The cross of the Roman times knew no compromise; it never made concessions. It won all its arguments by killing its opponent and silencing him for good. It spared not Christ, by slew Him the same as the rest. He was alive when they hung Him on that cross and completely dead when they took him down six hours later. That was the cross the first time it appeared in Christian history.
After Christ was risen from the dead the apostles went out to preach His message, and what they preached was the cross. And wherever they went into the wide world they carried the cross, and the same revolutionary power went with them. The radical message of the cross transformed Saul of Tarsus and changed him from a persecutor of Christians to a tender believer and an apostle of the faith. Its power changed bad men into good ones. It shook off the long bondage of paganism and altered completely the whole moral and mental outlook of the Western world.
All this it did and continued to do as long as it was permitted to remain what it had been originally, a cross. Its power departed when it was changed from a thing of death to a thing of beauty. When men made of it a symbol, hung it around their necks as an ornament or made its outline before their faces as a magic sign to ward off evil, then it became at best a weak emblem, at worst a positive fetish. As such it is revered today by millions who know absolutely nothing about its power.

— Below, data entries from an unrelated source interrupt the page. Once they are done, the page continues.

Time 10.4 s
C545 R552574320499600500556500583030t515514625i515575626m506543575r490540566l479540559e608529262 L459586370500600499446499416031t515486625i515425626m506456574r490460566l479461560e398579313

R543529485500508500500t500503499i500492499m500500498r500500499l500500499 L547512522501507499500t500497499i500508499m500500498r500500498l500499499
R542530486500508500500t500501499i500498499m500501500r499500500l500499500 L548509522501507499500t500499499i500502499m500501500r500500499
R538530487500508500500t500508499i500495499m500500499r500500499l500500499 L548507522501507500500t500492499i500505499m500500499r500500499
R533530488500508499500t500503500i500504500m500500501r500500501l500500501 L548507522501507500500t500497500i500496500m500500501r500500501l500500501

The cross effects its ends by destroying one established pattern, the victim’s, and creating another pattern, its own. Thus it always has its way. It wins by defeating its opponent and imposing its will upon him. It always dominates. It never compromises, never dickers nor confers, never surrenders a point for the sake of peace. It cares not for peace; it cares only to end its opposition as fast as possible.
With perfect knowledge of all this Christ said:
Luke 9:23 (NIV) “If anyone would come after me, he must deny himself and take up his cross daily and follow me.”

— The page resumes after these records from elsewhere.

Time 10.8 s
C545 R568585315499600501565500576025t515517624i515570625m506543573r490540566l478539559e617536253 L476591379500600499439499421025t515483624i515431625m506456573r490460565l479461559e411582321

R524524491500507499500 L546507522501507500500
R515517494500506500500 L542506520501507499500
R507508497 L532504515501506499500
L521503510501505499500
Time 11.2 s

So the cross not only brings Christ’s life to an end, it ends also the first life, the old life, of every one of His true followers. It destroys the old pattern, the Adam pattern, in the believer’s life, and brings it to an end. Then the God who raised Christ from the dead raises the believer and a new life begins.

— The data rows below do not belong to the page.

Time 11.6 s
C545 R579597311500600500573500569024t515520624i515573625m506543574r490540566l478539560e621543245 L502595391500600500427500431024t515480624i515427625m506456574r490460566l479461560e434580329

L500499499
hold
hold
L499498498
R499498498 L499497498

This, and nothing less, is true Christianity, though we cannot but recognize the sharp divergence of this conception from that held by the rank and file of evangelicals today. But we dare not qualify our position. The cross stands high above the opinions of men and to that cross all opinions must come at last for judgment. A shallow and worldly leadership would modify the cross to please the entertainment-mad saintlings who will have their fun even within the very sanctuary; but to do so is to court spiritual disaster and risk the anger of the Lamb turned Lion.
We must do something about the cross, and one of two things only we can do–flee it or die upon it. And if we should be so foolhardy as to flee we shall by that act put away the faith of our fathers and make of Christianity something other than it is. Then we shall have left only the empty language of salvation; the power will depart with our departure from the true cross.
If we are wise we will do what Jesus did: endure the cross and despise its shame for the joy that is set before us. To do this is to submit the whole pattern of our lives to be destroyed and built again in the power of an endless life. And we shall find that it is more than poetry, more than sweet hymnody and elevated feeling. The cross will cut into where it hurts worst, sparing neither us nor our carefully cultivated reputations. It will defeat us and bring our selfish lives to an end. Only then can we rise in fullness of life to establish a pattern of living wholly new and free and full of good works.
The changed attitude toward the cross that we see in modern orthodoxy proves not that God has changed, nor that Christ has eased up on His demand that we carry the cross; it means rather that current Christianity has moved away from the standards of the New Testament. So far have we moved indeed that it may take nothing short of a new reformation to restore the cross to its right place in the theology and life of the Church.